The Model Railroad Club of Milwaukee has operated out of the concrete building at 215 E. National Ave. since 1936. And while that in itself qualifies the club as the oldest club running out of a single location in the United States, the building itself lends adds to the story of the club – it’s a former train station.

Built in 1916 underneath the Milwaukee Road mainline into the Everett Street Depot and Memononee Valley, the station was known as Allis Station for the nearby employer that was source of many passengers. Allis-Chalmers Corp. had a substantial operation in today’s Harbor District before moving west to its new home in today’s West Allis.

The Milwaukee Road shuttered the station by 1926 and an upstart model railroad club founded by future mayor Frank Zeidler, Al Kalmbach, whose Kalmbach Media today publishes Model Railroader, Trains and other industry magazines, and William Walthers, whose company Wm. K. Walthers still manufactures model railroad equipment on the city’s northwest side, took over not longer over.

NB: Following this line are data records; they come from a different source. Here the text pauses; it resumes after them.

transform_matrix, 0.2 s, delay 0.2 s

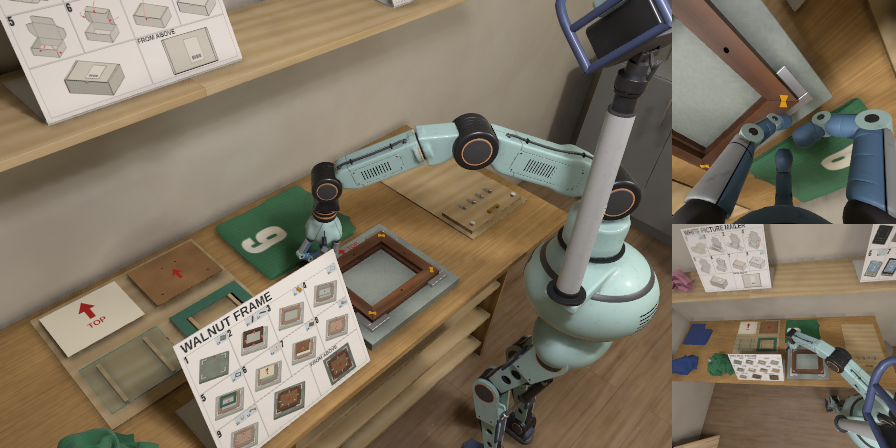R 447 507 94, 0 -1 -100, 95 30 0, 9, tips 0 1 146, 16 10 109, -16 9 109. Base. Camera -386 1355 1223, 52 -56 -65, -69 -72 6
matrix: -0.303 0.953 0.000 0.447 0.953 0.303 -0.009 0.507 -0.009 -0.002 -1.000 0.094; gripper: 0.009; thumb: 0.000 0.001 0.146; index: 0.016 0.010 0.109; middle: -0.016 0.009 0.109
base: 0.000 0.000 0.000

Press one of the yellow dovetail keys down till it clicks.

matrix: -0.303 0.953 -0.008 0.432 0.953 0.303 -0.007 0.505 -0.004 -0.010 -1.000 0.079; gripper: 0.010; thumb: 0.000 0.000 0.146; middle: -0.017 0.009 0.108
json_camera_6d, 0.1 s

Much of the train station’s architectural detailing remains, including subway tiles that frame the ticket counter and waiting room. Stairs guide one up to what used to be platforms above, if it wasn’t for the top of the stairs being sealed off by the building’s current owner Canadian Pacific. Railroad memorabilia lines the place. Outside the station, you can follow E. National Ave. under the railroad bridge and see evidence of the station’s utilitarian exterior and former windows.

One thing you won’t find in the station? Heat. The club relies on a small pot stove in the winter to keep warm.

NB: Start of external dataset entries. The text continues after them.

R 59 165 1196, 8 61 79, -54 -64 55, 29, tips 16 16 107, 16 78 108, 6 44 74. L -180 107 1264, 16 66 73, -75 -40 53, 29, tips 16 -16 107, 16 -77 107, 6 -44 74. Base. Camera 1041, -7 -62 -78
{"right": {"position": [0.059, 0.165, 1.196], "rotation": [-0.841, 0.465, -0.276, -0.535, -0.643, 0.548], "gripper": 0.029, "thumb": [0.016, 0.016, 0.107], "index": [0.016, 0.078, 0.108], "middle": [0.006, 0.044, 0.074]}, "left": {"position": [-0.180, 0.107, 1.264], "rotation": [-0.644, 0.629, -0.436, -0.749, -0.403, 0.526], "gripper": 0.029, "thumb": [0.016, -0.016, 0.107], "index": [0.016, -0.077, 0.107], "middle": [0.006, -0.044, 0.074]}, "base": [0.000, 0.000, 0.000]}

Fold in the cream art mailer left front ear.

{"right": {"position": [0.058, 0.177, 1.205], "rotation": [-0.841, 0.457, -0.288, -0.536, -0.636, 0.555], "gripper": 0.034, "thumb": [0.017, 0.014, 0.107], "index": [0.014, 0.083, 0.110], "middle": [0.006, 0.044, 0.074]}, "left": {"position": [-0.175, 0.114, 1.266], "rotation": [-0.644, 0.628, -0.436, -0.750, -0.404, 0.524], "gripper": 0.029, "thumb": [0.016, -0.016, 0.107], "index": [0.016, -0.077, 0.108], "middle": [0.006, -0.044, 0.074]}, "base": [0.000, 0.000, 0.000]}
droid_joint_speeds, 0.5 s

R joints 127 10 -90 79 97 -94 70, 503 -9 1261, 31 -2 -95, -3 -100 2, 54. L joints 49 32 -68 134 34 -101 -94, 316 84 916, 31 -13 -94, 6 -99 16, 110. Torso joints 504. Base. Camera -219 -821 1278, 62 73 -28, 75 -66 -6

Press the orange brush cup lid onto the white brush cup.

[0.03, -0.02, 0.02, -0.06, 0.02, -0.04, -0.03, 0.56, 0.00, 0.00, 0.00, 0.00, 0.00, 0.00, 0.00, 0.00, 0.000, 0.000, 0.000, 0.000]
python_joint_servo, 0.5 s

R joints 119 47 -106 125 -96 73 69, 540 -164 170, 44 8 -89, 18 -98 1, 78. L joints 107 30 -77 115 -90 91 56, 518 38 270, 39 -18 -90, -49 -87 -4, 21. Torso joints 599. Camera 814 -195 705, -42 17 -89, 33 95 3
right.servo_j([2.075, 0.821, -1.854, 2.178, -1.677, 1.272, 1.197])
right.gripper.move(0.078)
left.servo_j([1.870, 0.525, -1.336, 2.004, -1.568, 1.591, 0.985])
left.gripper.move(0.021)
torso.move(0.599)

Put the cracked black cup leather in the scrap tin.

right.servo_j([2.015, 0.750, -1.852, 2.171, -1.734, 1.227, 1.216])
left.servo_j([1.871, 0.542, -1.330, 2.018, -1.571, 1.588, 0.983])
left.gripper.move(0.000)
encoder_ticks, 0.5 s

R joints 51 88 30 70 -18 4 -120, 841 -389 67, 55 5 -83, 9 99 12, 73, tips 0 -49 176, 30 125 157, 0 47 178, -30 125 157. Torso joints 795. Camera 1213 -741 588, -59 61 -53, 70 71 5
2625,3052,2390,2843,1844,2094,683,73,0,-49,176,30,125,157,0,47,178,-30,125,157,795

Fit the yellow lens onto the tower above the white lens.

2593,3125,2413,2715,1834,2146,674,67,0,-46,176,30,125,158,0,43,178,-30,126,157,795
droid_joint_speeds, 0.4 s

Members meet on the last Sunday of the month to operate the model trains. They also meet regularly on Mondays to maintain the layout, which stretches through multiple rooms, and work on other projects. But a club member joked while giving a tour during Doors Open that you’re more likely to find one member working and five or six others sitting around the heater telling jokes.

The layout relies on the O scale (1/48th size) trains and models as opposed to the more popular and smaller HO (the name comes from half of O) scale. “It’s so obscure it’s become cool,” noted one member with a laugh.

The current layout, known as the Milwaukee Union Terminal Railroad, dates back to the 1950s. It includes a model of the Milwaukee Road’s signature Hiawatha trainset, while today’s Amtrak Hiawatha Service rolls along above the station 14 times a day.

The non-profit rents the facility from Canadian Pacific.